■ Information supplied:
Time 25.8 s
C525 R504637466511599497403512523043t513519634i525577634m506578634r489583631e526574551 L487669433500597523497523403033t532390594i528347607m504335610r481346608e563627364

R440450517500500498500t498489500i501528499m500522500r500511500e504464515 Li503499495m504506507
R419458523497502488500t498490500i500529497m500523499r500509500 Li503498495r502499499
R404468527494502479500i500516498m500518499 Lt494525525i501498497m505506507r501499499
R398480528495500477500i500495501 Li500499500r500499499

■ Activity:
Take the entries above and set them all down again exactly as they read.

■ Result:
Time 25.8 s
C525 R504637466511599497403512523043t513519634i525577634m506578634r489583631e526574551 L487669433500597523497523403033t532390594i528347607m504335610r481346608e563627364

R440450517500500498500t498489500i501528499m500522500r500511500e504464515 Li503499495m504506507
R419458523497502488500t498490500i500529497m500523499r500509500 Li503498495r502499499
R404468527494502479500i500516498m500518499 Lt494525525i501498497m505506507r501499499
R398480528495500477500i500495501 Li500499500r500499499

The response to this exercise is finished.